El filósofo griego por excelencia, Platón, reconocía la dificultad de llegar a un conocimiento preciso sobre estos asuntos. Pero hay otras voces autorizadas en la búsqueda del sentido religioso del ser humano:

En la mitología griega, Prometeo era el titán amigo de los mortales, conocido por robar el fuego de los dioses, darlo a los hombres para su uso y posteriormente ser castigado por Zeus por este motivo. Así fue como Prometeo invadió en el Monte Olimpo el taller de Hefesto (dios de la forja) y Atena (diosa de la guerra), y cometió tal fechoría para hacer el valioso regalo a la humanidad.

El dramaturgo griego Esquilo, en su “Prometeo encadenado” (1993), insinúa algo importante sobre lo que habrá que volver cuando, hacia el final de esa tragedia, hace a Hermes (dios mensajero) decir a Prometeo: “No aguardes ningún fin a este suplicio, hasta que venga un dios y asuma sobre sus hombros tu culpa y baje a las cavernas del Hades y a las moradas sin luz que hay en el tártaro” (aludiendo a la mazmorra de titanes).

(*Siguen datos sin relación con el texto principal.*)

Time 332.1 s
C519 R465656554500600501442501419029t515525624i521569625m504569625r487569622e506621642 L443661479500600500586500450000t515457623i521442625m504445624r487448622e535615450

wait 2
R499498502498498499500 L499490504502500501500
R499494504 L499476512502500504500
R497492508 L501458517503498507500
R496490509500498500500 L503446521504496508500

Siete elementos destacan en su obra: que el hombre está condenado a una condición mortal y miserable; que esa condición es fruto de una culpa moral; que a pesar de todo el hombre no pierde la esperanza; que esa esperanza se ve permanentemente frustrada; que no puede el hombre superar por sí ni esa culpa ni esa condición; que toda superación depende de un poder sobrehumano; y que ese poder tendría que asumir sobre sí la propia culpa del hombre.

Sigue el pensamiento de F. Nietzsche (s. XIX), quien hizo una formulación explícita del sentido de la vida como problema en “El nacimiento de la tragedia”, donde el mitológico Sileno zanja con una respuesta nihilista, llena de orgullo y carente de ideales, las inquietudes del dios del vino Dionisio.

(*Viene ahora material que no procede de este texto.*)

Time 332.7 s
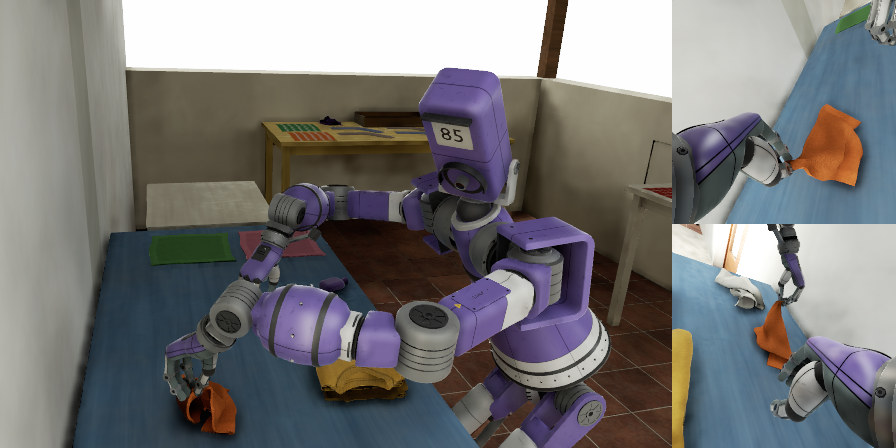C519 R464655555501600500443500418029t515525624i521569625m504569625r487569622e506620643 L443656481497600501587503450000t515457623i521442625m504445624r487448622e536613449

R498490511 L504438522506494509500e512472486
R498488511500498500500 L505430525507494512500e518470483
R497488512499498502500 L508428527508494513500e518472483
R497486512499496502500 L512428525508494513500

«Una vieja leyenda cuenta que durante mucho tiempo el rey Midas había intentado cazar en el bosque al sabio Sileno, acompañante de Dioniso, sin poder cogerlo. Cuando por fin cayó en sus manos, el rey pregunta qué es lo mejor y más preferible para el hombre. Rígido e inmóvil calla el demón; hasta que, forzado por el rey, acaba prorrumpiendo estas palabras, en medio de una risa estridente:

Estirpe miserable de un día, hijos del azar y la fatiga, ¿por qué me fuerzas a decirte lo que para ti sería muy ventajoso no oír? Lo mejor de todo es totalmente inalcanzable para ti: no haber nacido, no ser, ser nada. Y lo mejor en segundo lugar es para ti morir pronto».

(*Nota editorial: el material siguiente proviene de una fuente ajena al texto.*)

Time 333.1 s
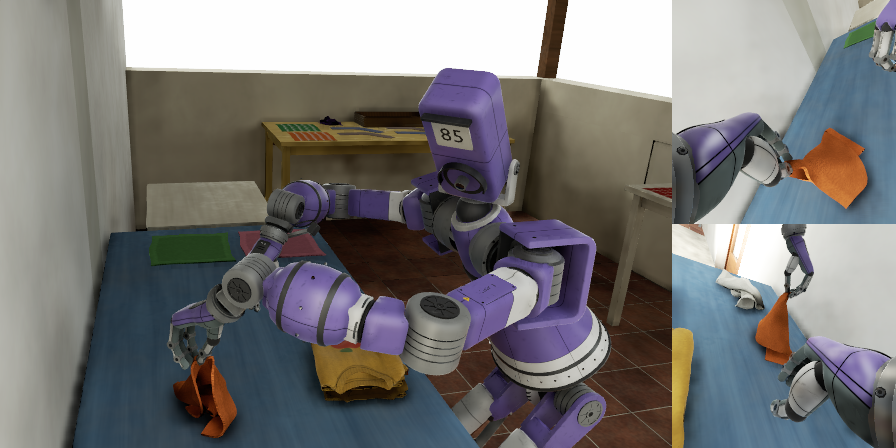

Estos elementos son una constante en las leyendas antiguas. Y son también los que están presentes en el drama de la pretensión de Jesús.

¿Cómo afirma el poeta la no existencia de alguien si la nombra con un Tú? ¿Cómo sabe que se está refiriendo a ese Tú? Queriendo negar la existencia de Dios la afirma. Quiere o necesita hablar a alguien para reprocharle su malestar vital. Esta tensión entre lo que piensa y lo que hay en el rincón más profundo de su ser se da cuando esa forma de pensar no se abre a su misterio ni al de la vida. No termina de sentirse satisfecho porque resulta casi imposible negar el sentido aun cuando no se haya encontrado. La pregunta por la vida comienza por la vida concreta, la cual reclama un significado. Una razón no abierta al misterio se hace violencia a sí misma y mirar hacia arriba no supone huida, sino búsqueda.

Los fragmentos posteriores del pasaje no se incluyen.